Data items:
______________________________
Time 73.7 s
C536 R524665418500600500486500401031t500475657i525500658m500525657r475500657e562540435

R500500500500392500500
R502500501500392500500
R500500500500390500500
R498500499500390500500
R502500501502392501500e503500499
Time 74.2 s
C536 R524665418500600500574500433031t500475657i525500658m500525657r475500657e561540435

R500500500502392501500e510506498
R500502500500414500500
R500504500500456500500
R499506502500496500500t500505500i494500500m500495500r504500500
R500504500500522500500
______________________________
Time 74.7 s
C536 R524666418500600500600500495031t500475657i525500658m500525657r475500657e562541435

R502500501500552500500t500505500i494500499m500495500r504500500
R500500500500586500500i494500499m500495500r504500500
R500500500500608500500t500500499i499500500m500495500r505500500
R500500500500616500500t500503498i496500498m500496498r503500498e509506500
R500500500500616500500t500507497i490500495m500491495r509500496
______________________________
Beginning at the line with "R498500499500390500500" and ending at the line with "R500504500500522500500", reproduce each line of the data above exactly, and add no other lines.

R498500499500390500500
R502500501502392501500e503500499
Time 74.2 s
C536 R524665418500600500574500433031t500475657i525500658m500525657r475500657e561540435

R500500500502392501500e510506498
R500502500500414500500
R500504500500456500500
R499506502500496500500t500505500i494500500m500495500r504500500
R500504500500522500500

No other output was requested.